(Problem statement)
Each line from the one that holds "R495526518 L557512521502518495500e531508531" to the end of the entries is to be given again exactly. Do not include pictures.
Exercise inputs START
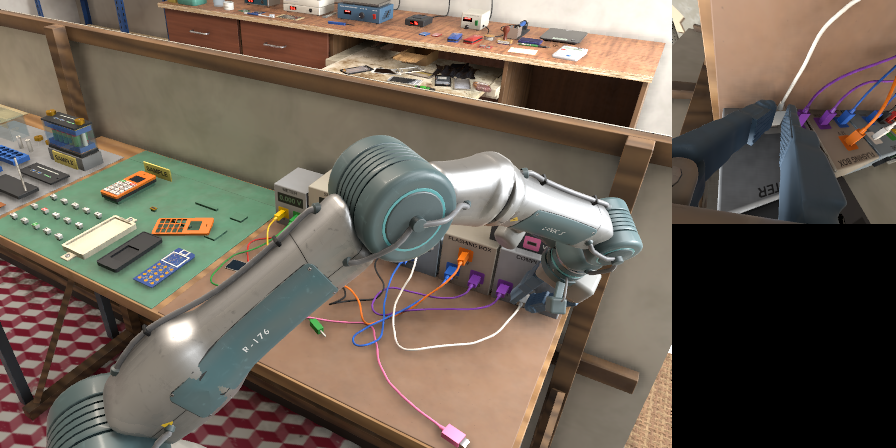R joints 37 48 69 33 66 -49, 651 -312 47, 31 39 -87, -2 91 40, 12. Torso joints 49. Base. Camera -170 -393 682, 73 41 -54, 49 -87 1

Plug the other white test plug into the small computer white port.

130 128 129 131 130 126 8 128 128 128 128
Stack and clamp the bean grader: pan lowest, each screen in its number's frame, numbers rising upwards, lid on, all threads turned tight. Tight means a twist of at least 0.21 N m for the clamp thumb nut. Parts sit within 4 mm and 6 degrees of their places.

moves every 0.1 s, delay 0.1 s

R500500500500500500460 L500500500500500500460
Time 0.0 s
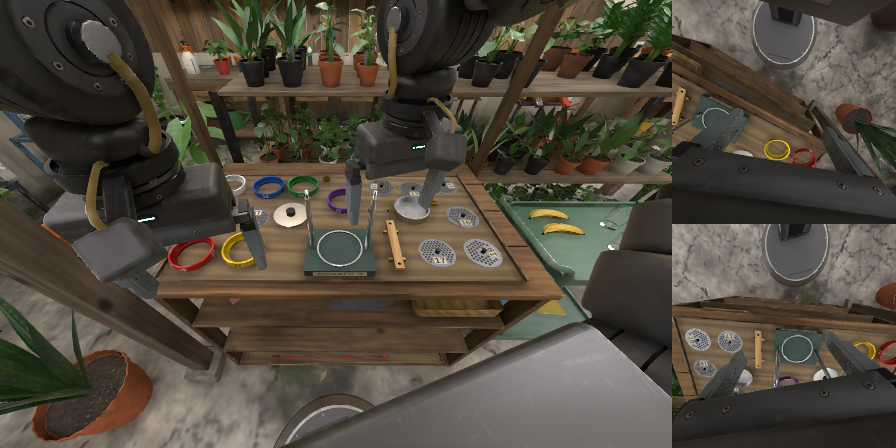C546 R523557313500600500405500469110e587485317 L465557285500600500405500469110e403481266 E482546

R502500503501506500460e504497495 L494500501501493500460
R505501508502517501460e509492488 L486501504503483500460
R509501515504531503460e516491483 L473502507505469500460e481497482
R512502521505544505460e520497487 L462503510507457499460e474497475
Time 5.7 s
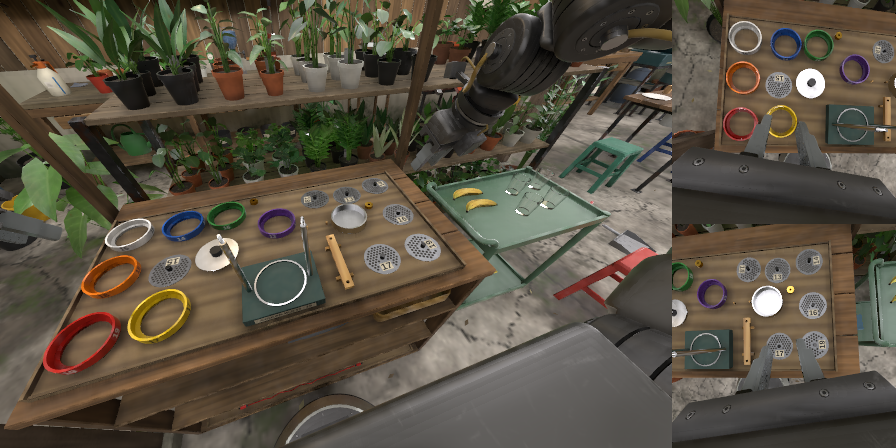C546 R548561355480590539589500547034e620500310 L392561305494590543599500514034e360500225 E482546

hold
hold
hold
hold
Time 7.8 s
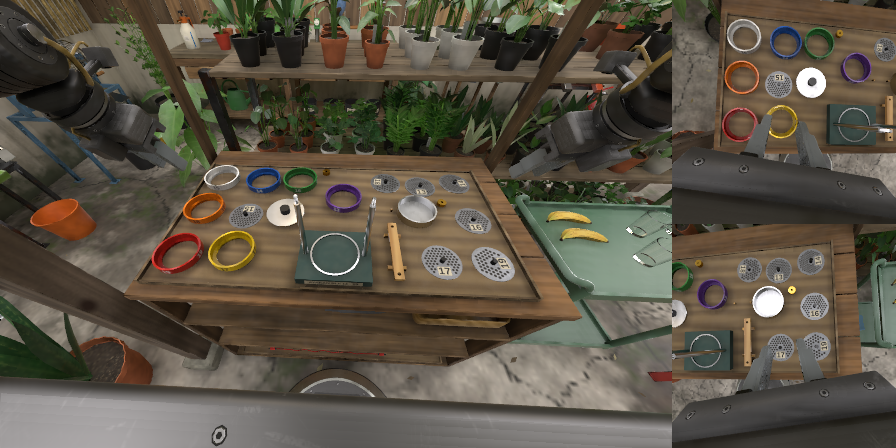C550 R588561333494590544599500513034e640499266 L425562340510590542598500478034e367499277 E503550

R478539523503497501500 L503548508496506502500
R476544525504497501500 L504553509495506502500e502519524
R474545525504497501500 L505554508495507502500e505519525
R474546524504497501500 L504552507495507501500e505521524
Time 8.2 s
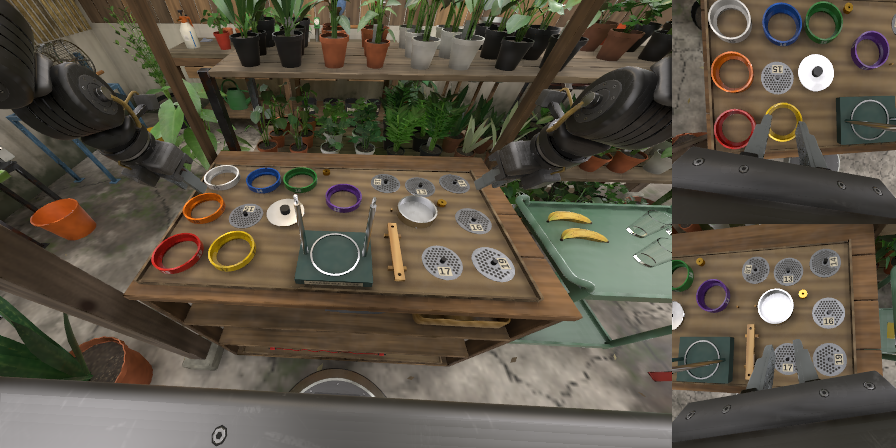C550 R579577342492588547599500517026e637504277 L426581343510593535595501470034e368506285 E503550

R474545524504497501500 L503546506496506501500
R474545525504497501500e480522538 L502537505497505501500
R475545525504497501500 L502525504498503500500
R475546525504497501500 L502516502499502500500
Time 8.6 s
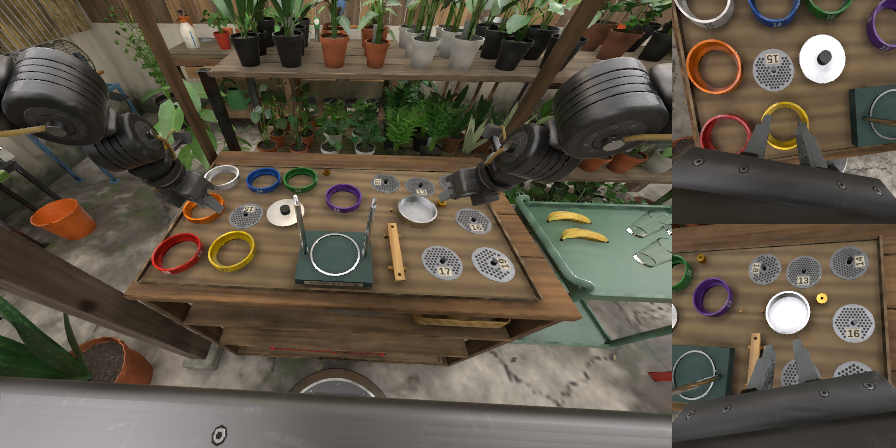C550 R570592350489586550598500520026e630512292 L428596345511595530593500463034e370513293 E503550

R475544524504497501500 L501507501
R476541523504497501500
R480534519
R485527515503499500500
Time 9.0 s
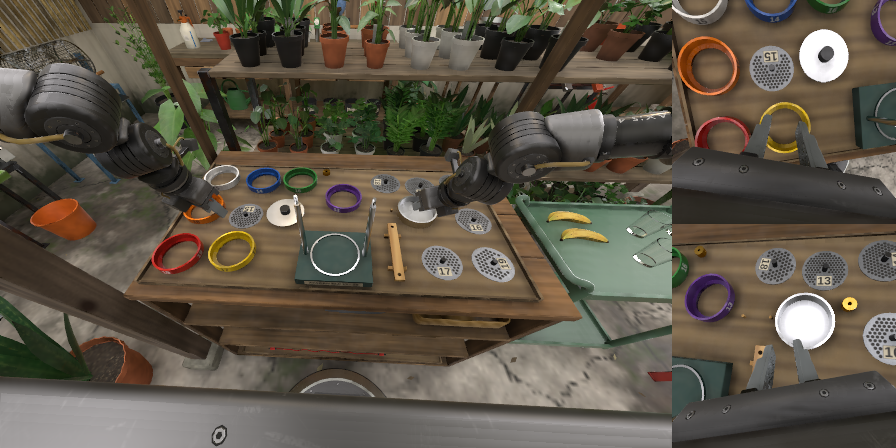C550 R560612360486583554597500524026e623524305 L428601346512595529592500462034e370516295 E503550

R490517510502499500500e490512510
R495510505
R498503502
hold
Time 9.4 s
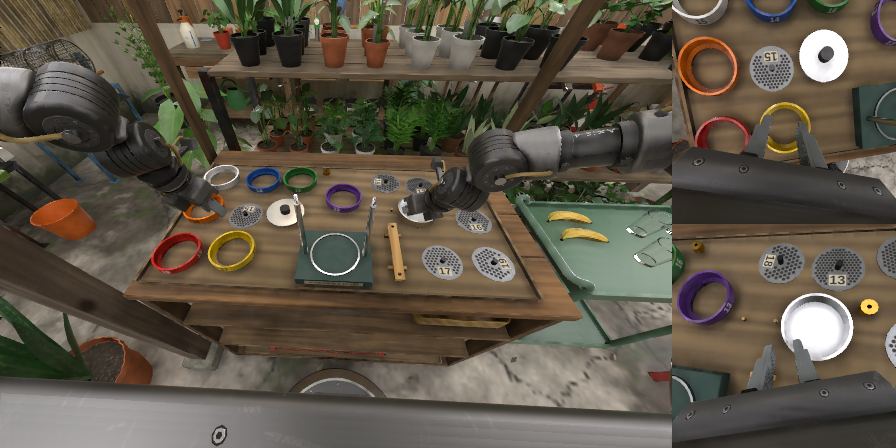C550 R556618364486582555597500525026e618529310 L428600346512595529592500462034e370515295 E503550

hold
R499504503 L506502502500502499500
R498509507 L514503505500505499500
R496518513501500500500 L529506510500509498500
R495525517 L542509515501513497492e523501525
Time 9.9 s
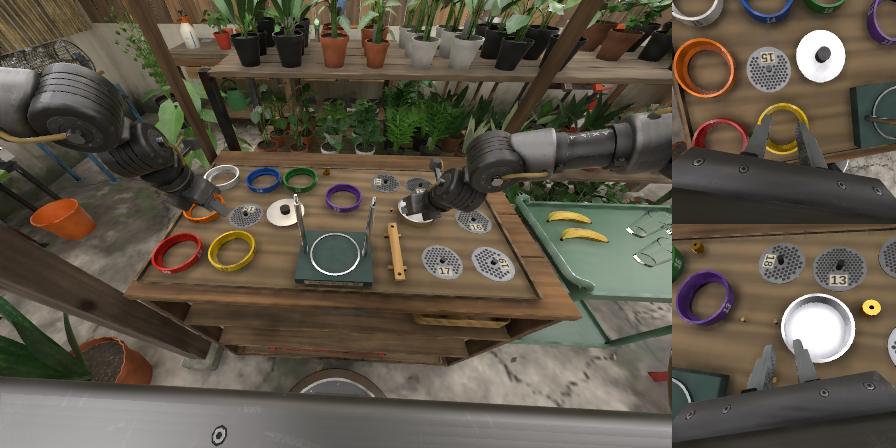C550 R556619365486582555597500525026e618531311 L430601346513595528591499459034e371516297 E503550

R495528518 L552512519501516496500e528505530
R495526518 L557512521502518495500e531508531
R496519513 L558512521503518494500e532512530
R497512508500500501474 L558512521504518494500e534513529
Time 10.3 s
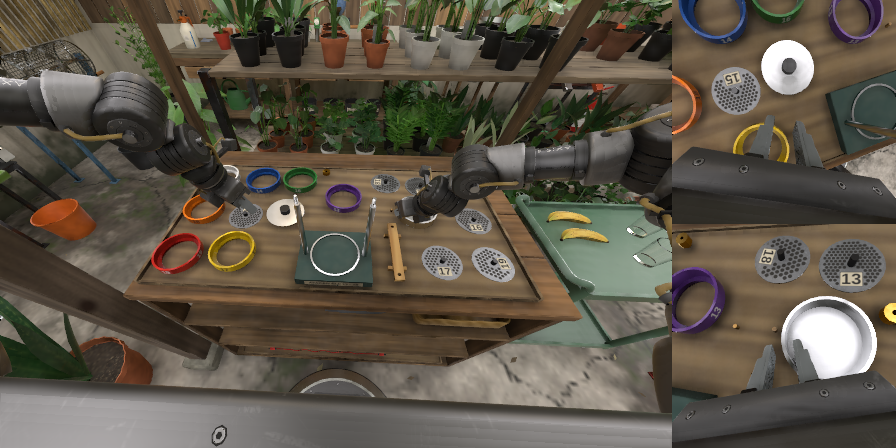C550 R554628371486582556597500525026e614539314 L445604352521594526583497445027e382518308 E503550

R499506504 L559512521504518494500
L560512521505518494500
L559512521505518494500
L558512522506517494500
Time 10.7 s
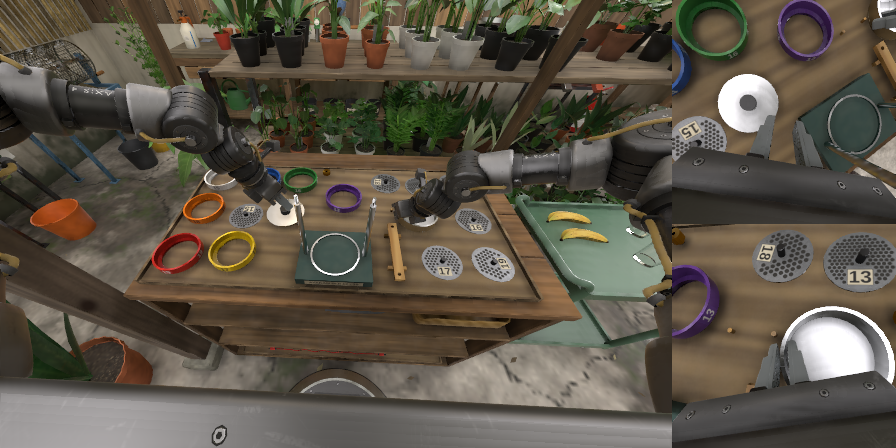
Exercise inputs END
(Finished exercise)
R495526518 L557512521502518495500e531508531
R496519513 L558512521503518494500e532512530
R497512508500500501474 L558512521504518494500e534513529
Time 10.3 s
C550 R554628371486582556597500525026e614539314 L445604352521594526583497445027e382518308 E503550

R499506504 L559512521504518494500
L560512521505518494500
L559512521505518494500
L558512522506517494500
Time 10.7 s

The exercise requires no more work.